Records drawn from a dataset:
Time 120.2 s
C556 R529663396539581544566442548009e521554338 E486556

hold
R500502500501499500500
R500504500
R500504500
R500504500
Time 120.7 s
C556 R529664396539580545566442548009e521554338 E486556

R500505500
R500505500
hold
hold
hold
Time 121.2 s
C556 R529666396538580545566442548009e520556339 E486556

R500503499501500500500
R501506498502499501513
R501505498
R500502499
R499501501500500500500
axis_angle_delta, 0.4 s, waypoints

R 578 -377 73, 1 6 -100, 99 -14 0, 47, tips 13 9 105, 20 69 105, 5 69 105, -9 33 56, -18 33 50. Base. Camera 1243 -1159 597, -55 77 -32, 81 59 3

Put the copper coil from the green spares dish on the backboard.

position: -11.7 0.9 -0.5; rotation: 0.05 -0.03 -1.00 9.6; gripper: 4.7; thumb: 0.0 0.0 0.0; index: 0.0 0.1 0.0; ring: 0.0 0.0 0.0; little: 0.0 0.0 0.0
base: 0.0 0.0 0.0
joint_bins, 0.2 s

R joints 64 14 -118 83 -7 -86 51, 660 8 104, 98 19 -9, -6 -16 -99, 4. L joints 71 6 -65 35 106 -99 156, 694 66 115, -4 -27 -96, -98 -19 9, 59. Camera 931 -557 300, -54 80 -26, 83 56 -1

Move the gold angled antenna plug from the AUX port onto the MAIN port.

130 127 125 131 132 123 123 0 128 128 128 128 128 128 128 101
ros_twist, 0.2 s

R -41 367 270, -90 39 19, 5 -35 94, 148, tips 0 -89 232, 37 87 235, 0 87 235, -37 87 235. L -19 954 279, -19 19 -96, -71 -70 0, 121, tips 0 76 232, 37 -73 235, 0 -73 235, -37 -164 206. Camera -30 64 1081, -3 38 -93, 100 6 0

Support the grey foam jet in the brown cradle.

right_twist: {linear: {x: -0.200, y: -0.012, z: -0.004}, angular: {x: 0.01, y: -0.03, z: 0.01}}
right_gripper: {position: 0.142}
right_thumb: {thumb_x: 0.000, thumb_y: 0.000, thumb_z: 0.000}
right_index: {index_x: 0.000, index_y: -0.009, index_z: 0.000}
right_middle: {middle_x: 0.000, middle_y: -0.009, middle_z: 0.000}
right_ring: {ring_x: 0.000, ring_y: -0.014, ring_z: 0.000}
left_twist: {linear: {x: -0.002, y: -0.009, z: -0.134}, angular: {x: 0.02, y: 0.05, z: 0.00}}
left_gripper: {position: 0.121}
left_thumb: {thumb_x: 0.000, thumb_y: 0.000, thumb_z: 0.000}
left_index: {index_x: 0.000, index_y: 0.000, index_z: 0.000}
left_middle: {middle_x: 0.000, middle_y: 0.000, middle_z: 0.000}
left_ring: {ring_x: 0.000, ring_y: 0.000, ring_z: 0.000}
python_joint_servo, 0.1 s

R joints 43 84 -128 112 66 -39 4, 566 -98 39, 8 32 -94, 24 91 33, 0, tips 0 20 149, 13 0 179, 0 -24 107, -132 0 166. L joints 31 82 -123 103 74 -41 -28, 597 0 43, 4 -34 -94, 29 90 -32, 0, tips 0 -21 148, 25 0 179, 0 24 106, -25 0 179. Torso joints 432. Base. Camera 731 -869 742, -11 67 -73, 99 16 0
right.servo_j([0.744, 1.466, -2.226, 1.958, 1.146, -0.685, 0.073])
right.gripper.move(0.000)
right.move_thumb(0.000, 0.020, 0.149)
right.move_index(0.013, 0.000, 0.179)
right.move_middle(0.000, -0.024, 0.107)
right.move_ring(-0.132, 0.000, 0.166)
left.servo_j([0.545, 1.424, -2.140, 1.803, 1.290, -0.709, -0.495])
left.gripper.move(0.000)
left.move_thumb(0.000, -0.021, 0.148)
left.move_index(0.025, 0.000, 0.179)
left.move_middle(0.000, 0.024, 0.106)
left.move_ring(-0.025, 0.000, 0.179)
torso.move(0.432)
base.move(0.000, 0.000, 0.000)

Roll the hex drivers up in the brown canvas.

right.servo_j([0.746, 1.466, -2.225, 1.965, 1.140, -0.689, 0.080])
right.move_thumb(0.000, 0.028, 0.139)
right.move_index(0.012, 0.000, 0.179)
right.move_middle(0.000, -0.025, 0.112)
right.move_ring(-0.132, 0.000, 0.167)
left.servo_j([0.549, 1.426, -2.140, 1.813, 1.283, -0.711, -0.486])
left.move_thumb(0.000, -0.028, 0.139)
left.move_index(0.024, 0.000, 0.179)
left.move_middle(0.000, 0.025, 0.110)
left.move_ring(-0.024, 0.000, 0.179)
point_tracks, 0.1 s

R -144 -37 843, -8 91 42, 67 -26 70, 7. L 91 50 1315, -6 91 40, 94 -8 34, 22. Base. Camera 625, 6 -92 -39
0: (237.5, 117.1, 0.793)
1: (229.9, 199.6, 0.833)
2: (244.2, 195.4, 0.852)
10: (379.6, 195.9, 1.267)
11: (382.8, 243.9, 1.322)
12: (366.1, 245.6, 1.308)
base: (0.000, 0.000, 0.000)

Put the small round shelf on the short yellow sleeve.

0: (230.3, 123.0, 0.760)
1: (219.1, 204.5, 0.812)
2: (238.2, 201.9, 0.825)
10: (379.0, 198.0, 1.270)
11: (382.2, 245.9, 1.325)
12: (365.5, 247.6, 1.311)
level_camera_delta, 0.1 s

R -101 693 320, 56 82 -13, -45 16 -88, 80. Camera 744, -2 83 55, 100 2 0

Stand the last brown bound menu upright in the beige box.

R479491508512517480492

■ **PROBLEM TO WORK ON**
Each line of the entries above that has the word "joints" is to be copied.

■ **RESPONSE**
R joints 64 14 -118 83 -7 -86 51, 660 8 104, 98 19 -9, -6 -16 -99, 4. L joints 71 6 -65 35 106 -99 156, 694 66 115, -4 -27 -96, -98 -19 9, 59. Camera 931 -557 300, -54 80 -26, 83 56 -1
R joints 43 84 -128 112 66 -39 4, 566 -98 39, 8 32 -94, 24 91 33, 0, tips 0 20 149, 13 0 179, 0 -24 107, -132 0 166. L joints 31 82 -123 103 74 -41 -28, 597 0 43, 4 -34 -94, 29 90 -32, 0, tips 0 -21 148, 25 0 179, 0 24 106, -25 0 179. Torso joints 432. Base. Camera 731 -869 742, -11 67 -73, 99 16 0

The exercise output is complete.